Familiarity, however, drives sales more than any health message at this point. “For the Hispanic market, it’s not as much the health aspect as the fact that it’s a fruit they grew up with,” comments Claudia Pizarro-Villalobos, director of marketing and culinary at D’Arrigo Bros. of California, in Salinas, CA. “They know how to prepare it and it’s familiar to them.”

D’Arrigo Bros. specializes in commodities with origins in Sicily, including some that also appeal to Hispanic consumers, such as cactus pears and nopalitos. Both promote diabetes control and have been credited with weight loss, among other benefits.

Buying and Trying
A clear indication that healthier foods resonate with Hispanic consumers is the correlation between buying habits and fresh produce consumption.

The most recent “State of the Plate” study from the Produce for Better Health Foundation, based in Wilmington, DE, found U.S. Hispanics ate fruit more than non-Hispanic consumers, though slightly less than Asians in the United States. For the vegetable category, Hispanics ate more vegetables than all groups.

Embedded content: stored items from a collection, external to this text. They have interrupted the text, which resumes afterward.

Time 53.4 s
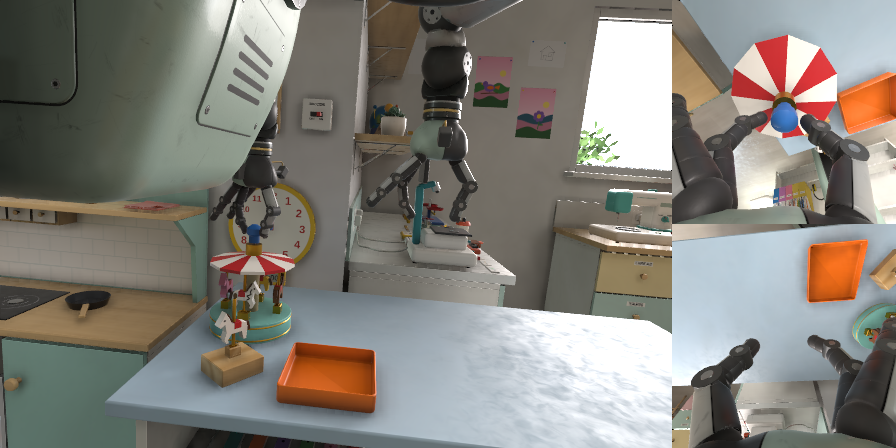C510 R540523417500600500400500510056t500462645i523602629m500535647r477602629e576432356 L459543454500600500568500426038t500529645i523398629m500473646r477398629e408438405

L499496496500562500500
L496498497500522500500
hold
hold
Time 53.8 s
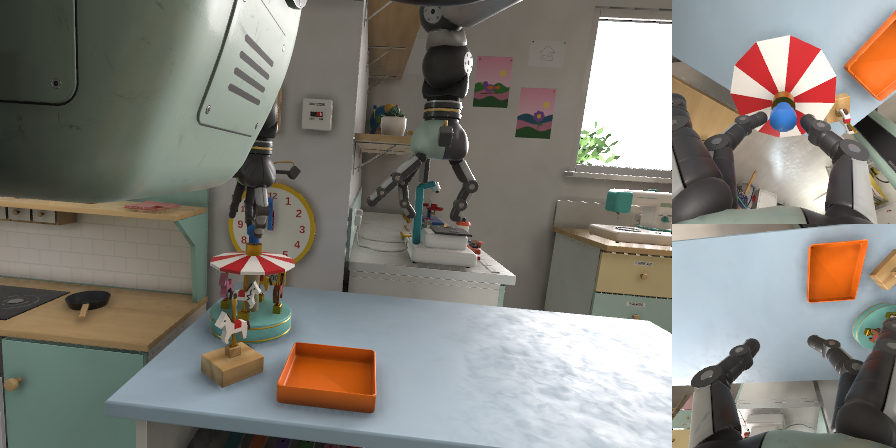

In another illustration of the potential power of a health message, 52 percent of U.S. Hispanics say they eat healthy foods, across all product categories, even though they are more expensive, versus 41 percent of U.S. shoppers overall, according to Acosta Sales and Marketing’s “The Why? Behind the Buy” shopper survey.

In addition, 44 percent of U.S. Hispanics say they often buy natural or organic products because they believe they are better for them (compared to 31 percent of shoppers in general) and 43 percent eat natural foods even though they are more expensive, versus 30 percent of total shoppers in the United States, according to Acosta.

Lastly, Hispanics are also more likely to try and integrate new foods, including fruits and vegetables, into their diet more often than non-Hispanics.